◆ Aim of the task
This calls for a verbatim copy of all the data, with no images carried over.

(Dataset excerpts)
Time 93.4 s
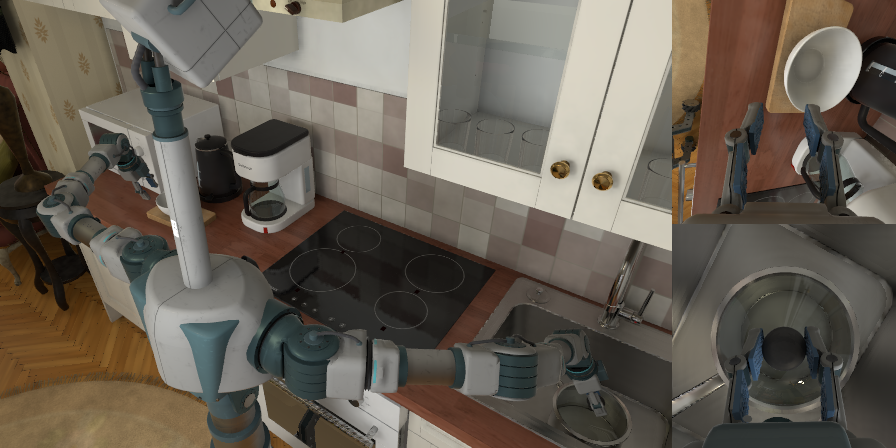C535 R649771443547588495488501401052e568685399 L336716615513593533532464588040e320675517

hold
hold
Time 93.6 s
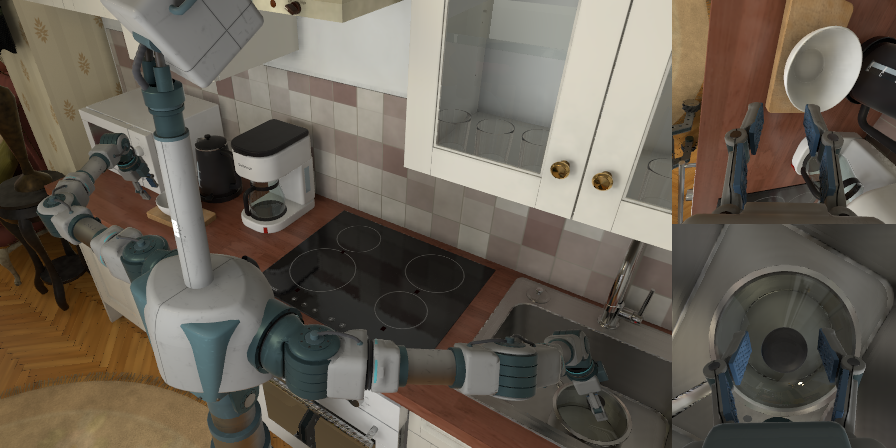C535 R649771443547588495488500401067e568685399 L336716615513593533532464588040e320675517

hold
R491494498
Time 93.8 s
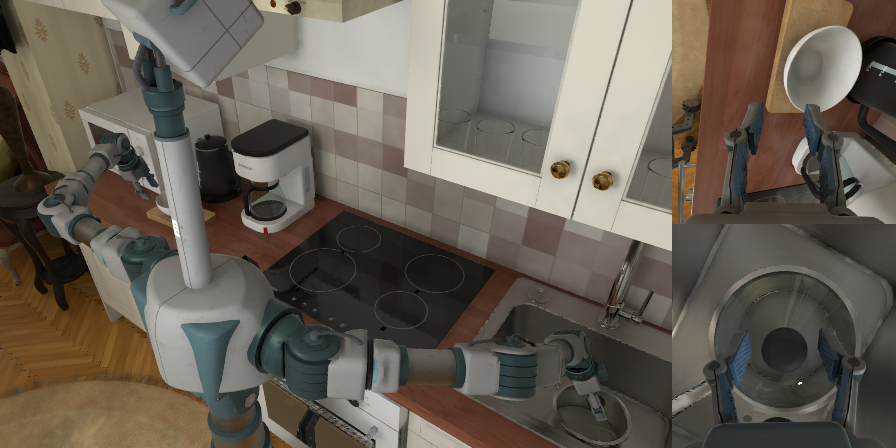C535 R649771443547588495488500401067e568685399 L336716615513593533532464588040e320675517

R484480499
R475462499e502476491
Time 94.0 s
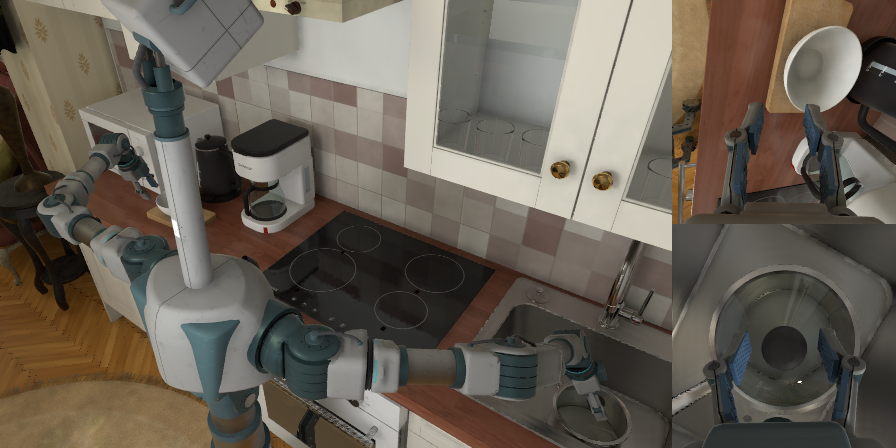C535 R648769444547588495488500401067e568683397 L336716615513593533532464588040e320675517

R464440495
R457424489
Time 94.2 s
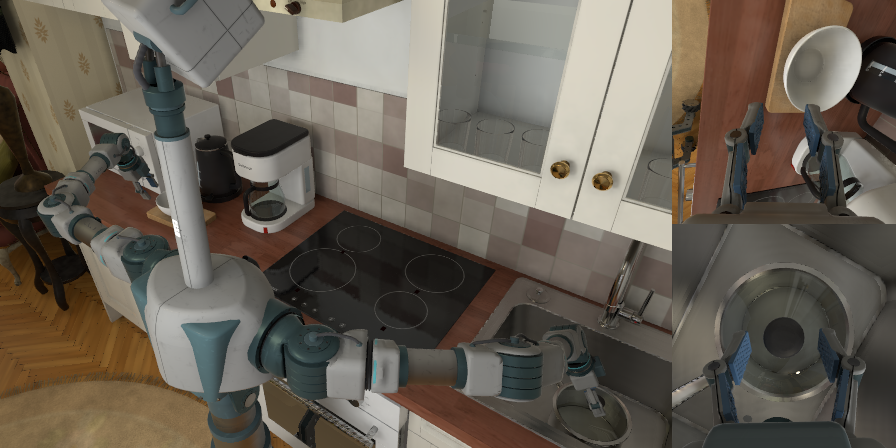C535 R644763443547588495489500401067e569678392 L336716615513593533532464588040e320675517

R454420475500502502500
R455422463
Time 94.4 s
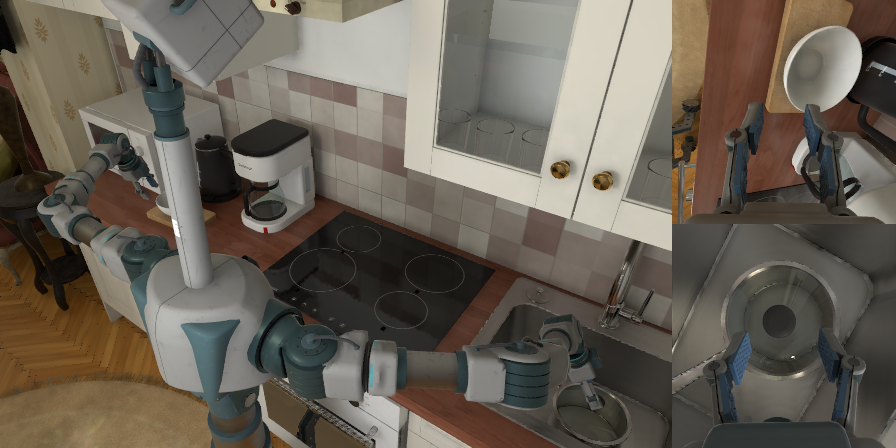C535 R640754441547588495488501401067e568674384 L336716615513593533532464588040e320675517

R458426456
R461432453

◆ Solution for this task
Time 93.4 s
C535 R649771443547588495488501401052e568685399 L336716615513593533532464588040e320675517

hold
hold
Time 93.6 s
C535 R649771443547588495488500401067e568685399 L336716615513593533532464588040e320675517

hold
R491494498
Time 93.8 s
C535 R649771443547588495488500401067e568685399 L336716615513593533532464588040e320675517

R484480499
R475462499e502476491
Time 94.0 s
C535 R648769444547588495488500401067e568683397 L336716615513593533532464588040e320675517

R464440495
R457424489
Time 94.2 s
C535 R644763443547588495489500401067e569678392 L336716615513593533532464588040e320675517

R454420475500502502500
R455422463
Time 94.4 s
C535 R640754441547588495488501401067e568674384 L336716615513593533532464588040e320675517

R458426456
R461432453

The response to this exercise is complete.